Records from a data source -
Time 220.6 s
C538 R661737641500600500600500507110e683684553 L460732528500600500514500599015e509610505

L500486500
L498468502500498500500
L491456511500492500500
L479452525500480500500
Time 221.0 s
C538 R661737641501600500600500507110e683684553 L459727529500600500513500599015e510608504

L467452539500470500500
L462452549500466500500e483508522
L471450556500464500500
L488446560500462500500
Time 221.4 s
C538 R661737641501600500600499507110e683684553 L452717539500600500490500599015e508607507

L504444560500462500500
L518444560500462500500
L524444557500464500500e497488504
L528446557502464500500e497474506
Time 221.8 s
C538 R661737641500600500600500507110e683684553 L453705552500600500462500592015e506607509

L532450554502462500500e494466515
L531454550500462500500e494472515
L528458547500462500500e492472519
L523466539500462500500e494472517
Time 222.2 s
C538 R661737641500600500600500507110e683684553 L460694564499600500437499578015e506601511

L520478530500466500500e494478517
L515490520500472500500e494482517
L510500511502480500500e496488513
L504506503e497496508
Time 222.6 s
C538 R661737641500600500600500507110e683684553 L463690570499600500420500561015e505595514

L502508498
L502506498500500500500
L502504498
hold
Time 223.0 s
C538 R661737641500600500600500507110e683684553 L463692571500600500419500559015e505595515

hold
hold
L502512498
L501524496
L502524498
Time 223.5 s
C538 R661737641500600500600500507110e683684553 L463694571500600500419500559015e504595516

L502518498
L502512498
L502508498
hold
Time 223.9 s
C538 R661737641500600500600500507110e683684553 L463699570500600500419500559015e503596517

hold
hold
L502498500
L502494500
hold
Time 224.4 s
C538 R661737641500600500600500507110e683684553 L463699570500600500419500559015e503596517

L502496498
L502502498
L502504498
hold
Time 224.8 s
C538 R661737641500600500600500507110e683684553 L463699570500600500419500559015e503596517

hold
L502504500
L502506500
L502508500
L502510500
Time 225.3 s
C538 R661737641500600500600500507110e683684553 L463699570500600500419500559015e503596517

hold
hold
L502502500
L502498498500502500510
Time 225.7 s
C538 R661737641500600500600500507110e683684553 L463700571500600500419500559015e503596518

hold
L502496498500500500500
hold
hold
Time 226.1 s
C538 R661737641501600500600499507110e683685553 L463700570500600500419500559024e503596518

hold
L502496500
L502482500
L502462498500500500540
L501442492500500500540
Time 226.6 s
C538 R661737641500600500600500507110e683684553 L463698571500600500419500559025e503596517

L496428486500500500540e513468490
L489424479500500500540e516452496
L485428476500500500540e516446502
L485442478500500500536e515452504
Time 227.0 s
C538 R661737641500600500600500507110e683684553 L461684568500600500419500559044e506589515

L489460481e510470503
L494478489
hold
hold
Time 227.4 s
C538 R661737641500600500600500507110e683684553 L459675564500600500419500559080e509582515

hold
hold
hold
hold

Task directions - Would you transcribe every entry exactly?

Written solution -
Time 220.6 s
C538 R661737641500600500600500507110e683684553 L460732528500600500514500599015e509610505

L500486500
L498468502500498500500
L491456511500492500500
L479452525500480500500
Time 221.0 s
C538 R661737641501600500600500507110e683684553 L459727529500600500513500599015e510608504

L467452539500470500500
L462452549500466500500e483508522
L471450556500464500500
L488446560500462500500
Time 221.4 s
C538 R661737641501600500600499507110e683684553 L452717539500600500490500599015e508607507

L504444560500462500500
L518444560500462500500
L524444557500464500500e497488504
L528446557502464500500e497474506
Time 221.8 s
C538 R661737641500600500600500507110e683684553 L453705552500600500462500592015e506607509

L532450554502462500500e494466515
L531454550500462500500e494472515
L528458547500462500500e492472519
L523466539500462500500e494472517
Time 222.2 s
C538 R661737641500600500600500507110e683684553 L460694564499600500437499578015e506601511

L520478530500466500500e494478517
L515490520500472500500e494482517
L510500511502480500500e496488513
L504506503e497496508
Time 222.6 s
C538 R661737641500600500600500507110e683684553 L463690570499600500420500561015e505595514

L502508498
L502506498500500500500
L502504498
hold
Time 223.0 s
C538 R661737641500600500600500507110e683684553 L463692571500600500419500559015e505595515

hold
hold
L502512498
L501524496
L502524498
Time 223.5 s
C538 R661737641500600500600500507110e683684553 L463694571500600500419500559015e504595516

L502518498
L502512498
L502508498
hold
Time 223.9 s
C538 R661737641500600500600500507110e683684553 L463699570500600500419500559015e503596517

hold
hold
L502498500
L502494500
hold
Time 224.4 s
C538 R661737641500600500600500507110e683684553 L463699570500600500419500559015e503596517

L502496498
L502502498
L502504498
hold
Time 224.8 s
C538 R661737641500600500600500507110e683684553 L463699570500600500419500559015e503596517

hold
L502504500
L502506500
L502508500
L502510500
Time 225.3 s
C538 R661737641500600500600500507110e683684553 L463699570500600500419500559015e503596517

hold
hold
L502502500
L502498498500502500510
Time 225.7 s
C538 R661737641500600500600500507110e683684553 L463700571500600500419500559015e503596518

hold
L502496498500500500500
hold
hold
Time 226.1 s
C538 R661737641501600500600499507110e683685553 L463700570500600500419500559024e503596518

hold
L502496500
L502482500
L502462498500500500540
L501442492500500500540
Time 226.6 s
C538 R661737641500600500600500507110e683684553 L463698571500600500419500559025e503596517

L496428486500500500540e513468490
L489424479500500500540e516452496
L485428476500500500540e516446502
L485442478500500500536e515452504
Time 227.0 s
C538 R661737641500600500600500507110e683684553 L461684568500600500419500559044e506589515

L489460481e510470503
L494478489
hold
hold
Time 227.4 s
C538 R661737641500600500600500507110e683684553 L459675564500600500419500559080e509582515

hold
hold
hold
hold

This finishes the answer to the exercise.